Project developers originally planned to financially close on the project and begin on-shore construction work in 2019, put the first turbine into the seabed in 2021 and begin generating electricity in 2022.

But under the Trump administration, the U.S. Bureau of Ocean Energy Management in the summer of 2019 decided to undertake a broad study of the potential impacts of offshore wind projects planned up and down the East Coast, holding up a key permit approval for Vineyard Wind 1.

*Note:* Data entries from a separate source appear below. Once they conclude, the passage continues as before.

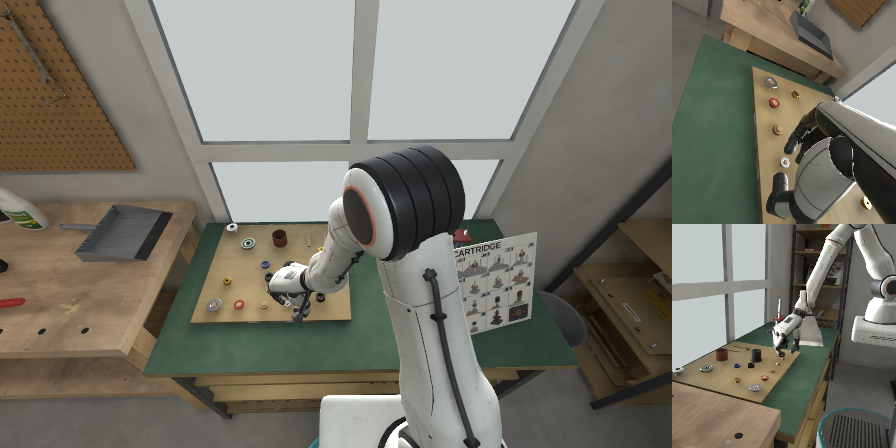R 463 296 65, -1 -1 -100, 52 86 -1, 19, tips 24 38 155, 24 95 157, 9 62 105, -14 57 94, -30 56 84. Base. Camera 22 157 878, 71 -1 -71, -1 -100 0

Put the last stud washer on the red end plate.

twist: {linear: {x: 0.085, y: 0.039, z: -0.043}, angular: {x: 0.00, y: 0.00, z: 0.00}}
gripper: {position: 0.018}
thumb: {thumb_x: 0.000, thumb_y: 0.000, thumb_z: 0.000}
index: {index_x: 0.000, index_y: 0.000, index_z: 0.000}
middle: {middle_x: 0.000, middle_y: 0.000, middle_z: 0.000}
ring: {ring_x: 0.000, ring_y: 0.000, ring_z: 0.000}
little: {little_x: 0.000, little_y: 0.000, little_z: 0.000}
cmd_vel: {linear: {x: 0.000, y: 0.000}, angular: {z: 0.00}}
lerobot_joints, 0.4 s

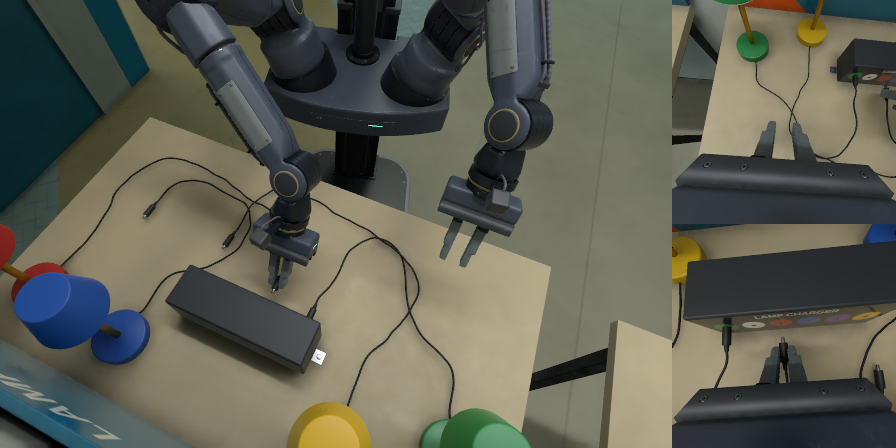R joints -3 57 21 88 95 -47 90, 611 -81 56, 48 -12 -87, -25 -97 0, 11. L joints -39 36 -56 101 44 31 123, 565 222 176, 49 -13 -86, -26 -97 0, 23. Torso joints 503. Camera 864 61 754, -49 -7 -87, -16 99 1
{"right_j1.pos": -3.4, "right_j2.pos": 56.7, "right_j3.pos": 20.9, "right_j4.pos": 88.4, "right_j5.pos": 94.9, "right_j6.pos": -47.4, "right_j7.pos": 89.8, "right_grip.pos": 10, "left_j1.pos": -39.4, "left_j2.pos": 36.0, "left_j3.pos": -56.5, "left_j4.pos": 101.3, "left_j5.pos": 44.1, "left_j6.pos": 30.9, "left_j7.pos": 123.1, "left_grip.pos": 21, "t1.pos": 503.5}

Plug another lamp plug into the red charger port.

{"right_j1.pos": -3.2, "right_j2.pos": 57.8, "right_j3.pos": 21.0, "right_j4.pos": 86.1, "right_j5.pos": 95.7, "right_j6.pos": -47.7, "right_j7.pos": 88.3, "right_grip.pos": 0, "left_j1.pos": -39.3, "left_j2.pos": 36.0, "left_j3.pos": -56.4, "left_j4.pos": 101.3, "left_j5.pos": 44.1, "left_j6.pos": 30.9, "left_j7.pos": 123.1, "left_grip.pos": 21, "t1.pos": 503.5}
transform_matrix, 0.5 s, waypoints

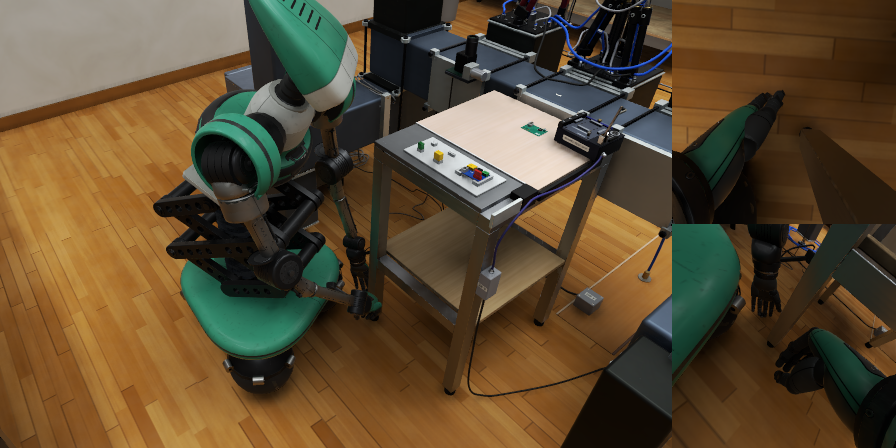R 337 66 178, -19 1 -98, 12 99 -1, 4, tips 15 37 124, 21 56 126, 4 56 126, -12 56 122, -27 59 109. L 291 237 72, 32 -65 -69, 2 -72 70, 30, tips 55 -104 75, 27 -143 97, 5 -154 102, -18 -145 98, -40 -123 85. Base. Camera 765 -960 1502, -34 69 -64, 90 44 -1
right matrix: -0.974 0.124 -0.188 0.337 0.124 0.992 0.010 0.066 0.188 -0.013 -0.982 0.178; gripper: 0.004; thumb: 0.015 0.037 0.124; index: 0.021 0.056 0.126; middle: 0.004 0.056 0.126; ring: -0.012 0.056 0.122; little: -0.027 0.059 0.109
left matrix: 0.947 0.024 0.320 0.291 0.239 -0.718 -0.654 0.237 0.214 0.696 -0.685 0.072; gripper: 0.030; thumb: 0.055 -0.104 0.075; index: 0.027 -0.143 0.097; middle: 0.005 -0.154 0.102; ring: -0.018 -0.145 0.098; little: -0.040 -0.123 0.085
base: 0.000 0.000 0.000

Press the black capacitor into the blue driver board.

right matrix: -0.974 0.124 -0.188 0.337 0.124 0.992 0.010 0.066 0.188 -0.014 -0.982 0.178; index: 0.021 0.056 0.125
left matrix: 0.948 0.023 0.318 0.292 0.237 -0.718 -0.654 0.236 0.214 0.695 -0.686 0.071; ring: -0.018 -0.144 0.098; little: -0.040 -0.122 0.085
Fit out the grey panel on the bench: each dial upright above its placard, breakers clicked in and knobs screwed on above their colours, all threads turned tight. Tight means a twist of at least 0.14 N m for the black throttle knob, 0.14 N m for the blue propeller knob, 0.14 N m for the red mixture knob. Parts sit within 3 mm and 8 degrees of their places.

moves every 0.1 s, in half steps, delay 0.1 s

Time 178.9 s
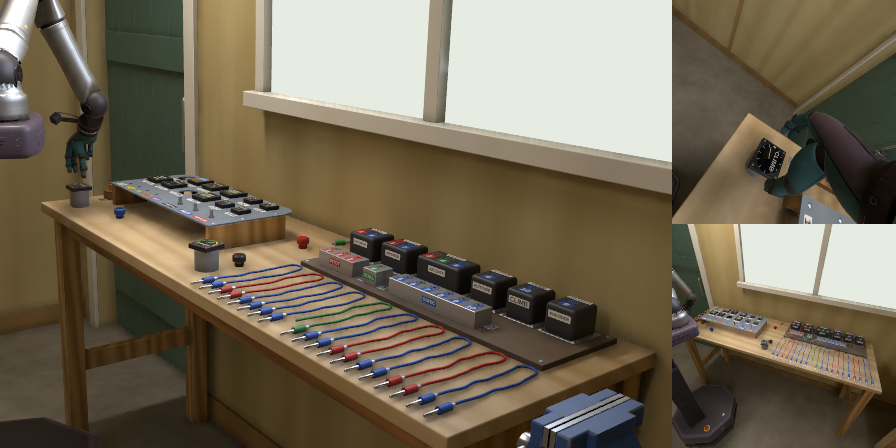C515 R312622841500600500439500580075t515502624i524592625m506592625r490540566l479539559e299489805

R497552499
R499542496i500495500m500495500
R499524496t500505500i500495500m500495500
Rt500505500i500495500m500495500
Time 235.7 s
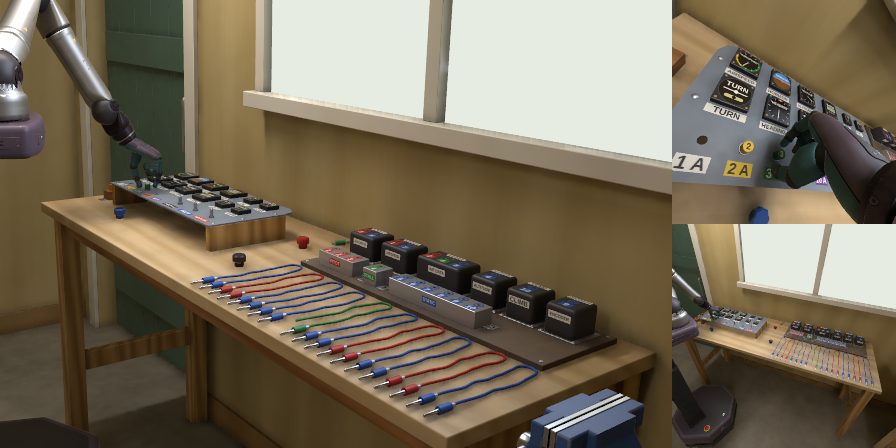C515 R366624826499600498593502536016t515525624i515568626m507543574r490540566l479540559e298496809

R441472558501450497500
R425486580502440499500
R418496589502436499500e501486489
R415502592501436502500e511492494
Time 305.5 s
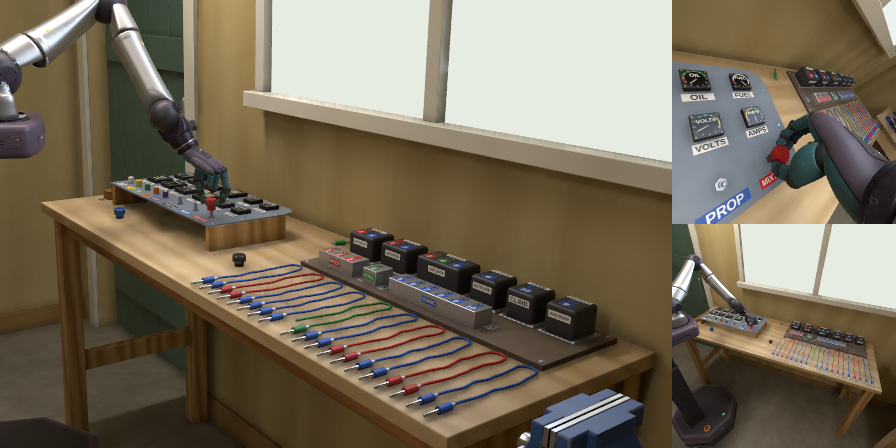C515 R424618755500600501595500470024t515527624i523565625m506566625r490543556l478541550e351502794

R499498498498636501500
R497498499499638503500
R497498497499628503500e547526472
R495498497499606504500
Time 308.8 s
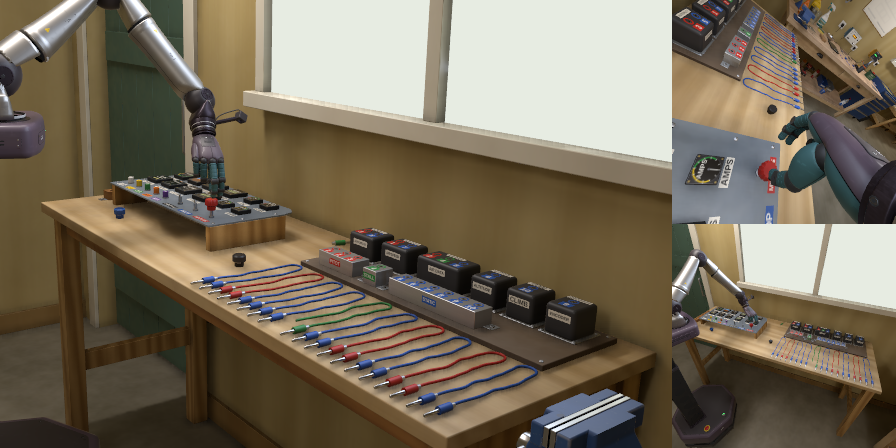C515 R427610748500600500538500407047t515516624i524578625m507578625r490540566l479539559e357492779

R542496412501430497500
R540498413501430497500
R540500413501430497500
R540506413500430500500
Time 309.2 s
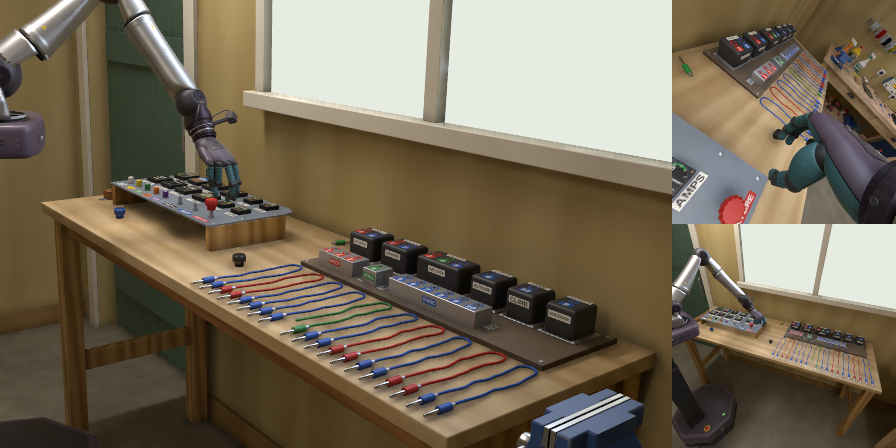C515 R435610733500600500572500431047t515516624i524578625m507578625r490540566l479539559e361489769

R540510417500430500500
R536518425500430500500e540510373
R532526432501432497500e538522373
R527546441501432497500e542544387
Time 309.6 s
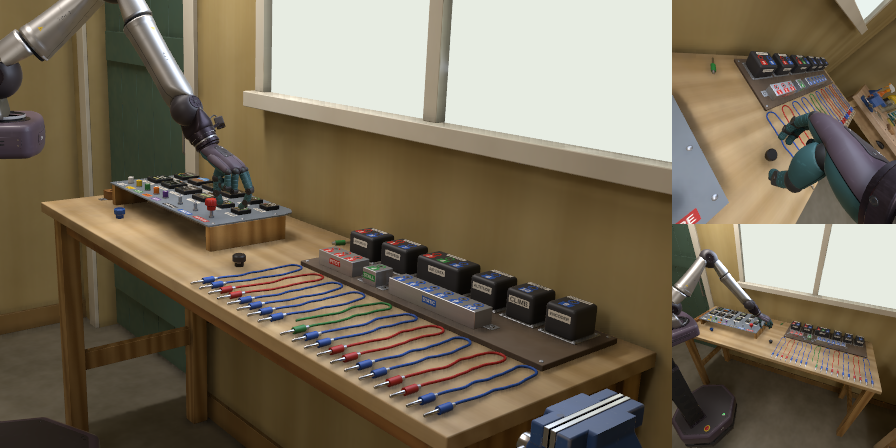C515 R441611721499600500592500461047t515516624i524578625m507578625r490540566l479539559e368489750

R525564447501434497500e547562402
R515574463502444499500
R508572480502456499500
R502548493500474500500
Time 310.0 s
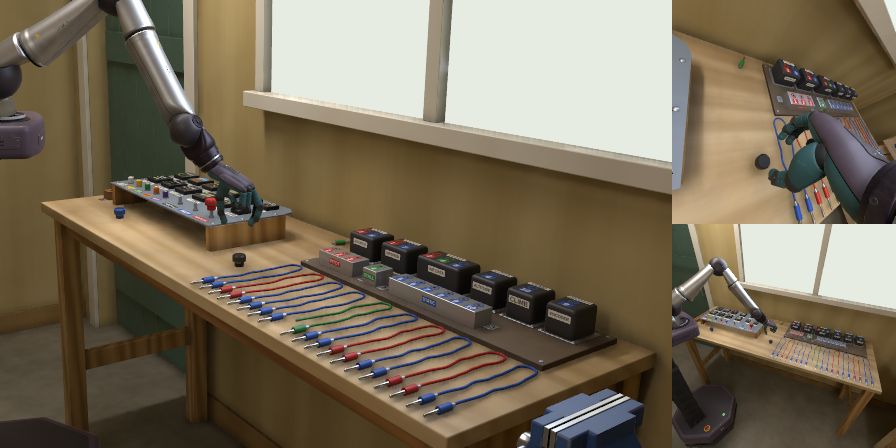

After meetings between the U.S. Department of the Interior, Gov. Charlie Baker and members of the Congressional delegation proved fruitless, Vineyard Wind announced on Dec. 1 of that year that it was pulling its project out of the federal review pipeline. The Trump administration declared the federal review of the project "terminated."

But Vineyard Wind's decision to yank its plan from review also meant the project's ultimate fate would not be decided under Trump, who frequently expressed concerns about wind power and held the project back while his administration looked into impacts that the burgeoning industry could have on commercial fishing.

Less than a month into Joe Biden's presidency, in February 2021, the Bureau of Ocean Energy Management announced that it was resuming the federal review of the Vineyard Wind 1 project from the point at which the developer withdrew it. By May of 2021, the Biden administration had approved the project's construction and operations plan and cleared the way for construction to begin.

And the Bay State had a previous foray into offshore wind. The 130-turbine wind farm known as Cape Wind, which won federal approval in 2010 and was expected for a time to be the first offshore wind development in the country, was called off in 2017 after years of wrangling and opposition to its location at Horseshoe Shoal within Nantucket Sound. The federal government and energy developers after that began to focus on bigger projects in waters further offshore.